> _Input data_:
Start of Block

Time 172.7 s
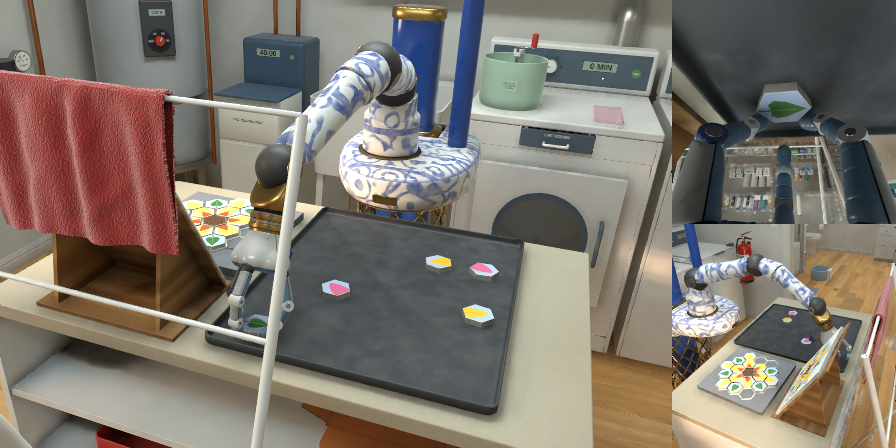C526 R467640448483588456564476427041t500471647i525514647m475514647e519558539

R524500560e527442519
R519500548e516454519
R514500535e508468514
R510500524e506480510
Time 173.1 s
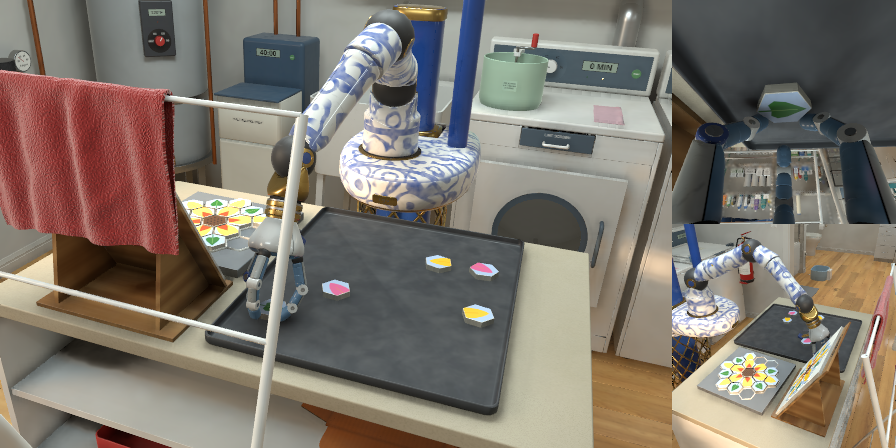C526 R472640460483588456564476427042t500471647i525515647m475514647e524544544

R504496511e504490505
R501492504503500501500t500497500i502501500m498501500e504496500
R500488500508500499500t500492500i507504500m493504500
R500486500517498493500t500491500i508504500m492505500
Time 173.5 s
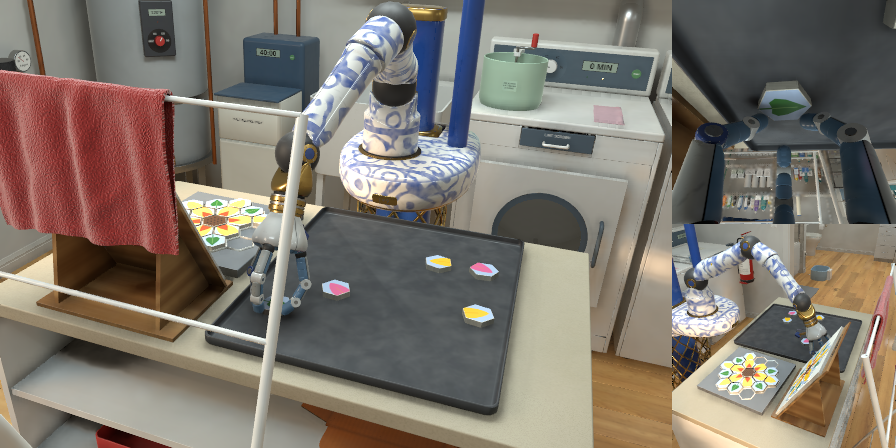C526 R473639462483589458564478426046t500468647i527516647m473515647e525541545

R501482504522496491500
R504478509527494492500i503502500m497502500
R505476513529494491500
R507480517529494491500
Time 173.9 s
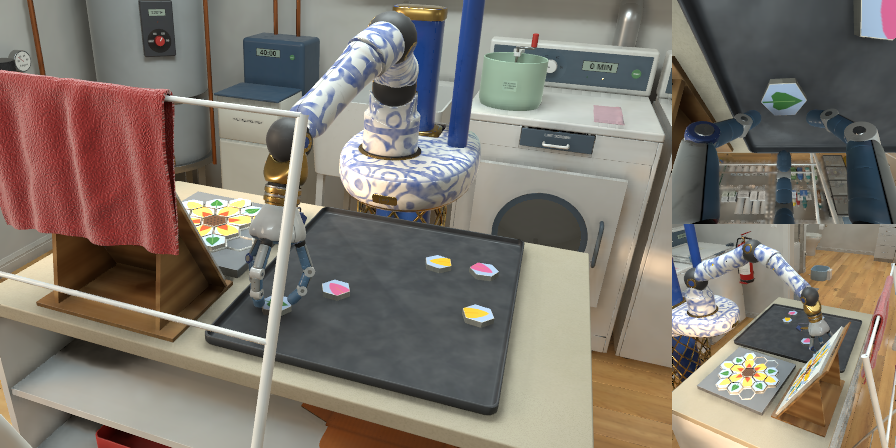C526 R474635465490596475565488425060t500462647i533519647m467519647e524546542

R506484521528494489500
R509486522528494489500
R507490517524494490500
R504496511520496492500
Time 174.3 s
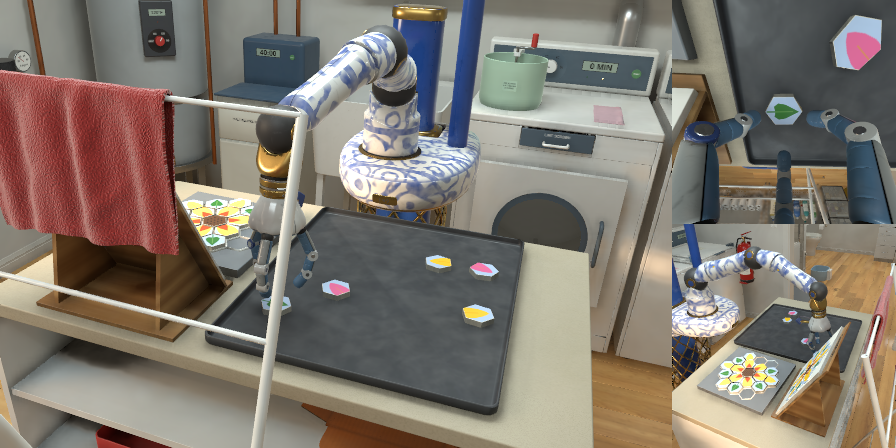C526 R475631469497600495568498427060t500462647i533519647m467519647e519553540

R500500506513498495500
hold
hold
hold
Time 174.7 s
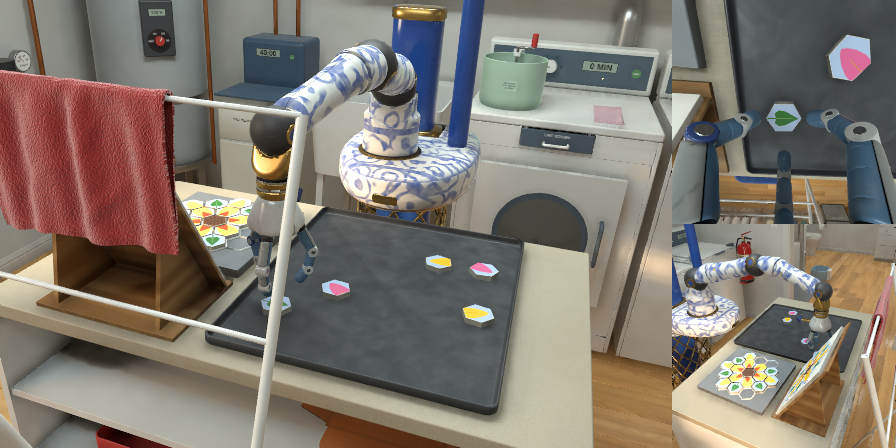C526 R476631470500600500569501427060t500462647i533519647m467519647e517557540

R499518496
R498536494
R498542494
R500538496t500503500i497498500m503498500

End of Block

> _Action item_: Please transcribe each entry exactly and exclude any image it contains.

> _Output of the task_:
Time 172.7 s
C526 R467640448483588456564476427041t500471647i525514647m475514647e519558539

R524500560e527442519
R519500548e516454519
R514500535e508468514
R510500524e506480510
Time 173.1 s
C526 R472640460483588456564476427042t500471647i525515647m475514647e524544544

R504496511e504490505
R501492504503500501500t500497500i502501500m498501500e504496500
R500488500508500499500t500492500i507504500m493504500
R500486500517498493500t500491500i508504500m492505500
Time 173.5 s
C526 R473639462483589458564478426046t500468647i527516647m473515647e525541545

R501482504522496491500
R504478509527494492500i503502500m497502500
R505476513529494491500
R507480517529494491500
Time 173.9 s
C526 R474635465490596475565488425060t500462647i533519647m467519647e524546542

R506484521528494489500
R509486522528494489500
R507490517524494490500
R504496511520496492500
Time 174.3 s
C526 R475631469497600495568498427060t500462647i533519647m467519647e519553540

R500500506513498495500
hold
hold
hold
Time 174.7 s
C526 R476631470500600500569501427060t500462647i533519647m467519647e517557540

R499518496
R498536494
R498542494
R500538496t500503500i497498500m503498500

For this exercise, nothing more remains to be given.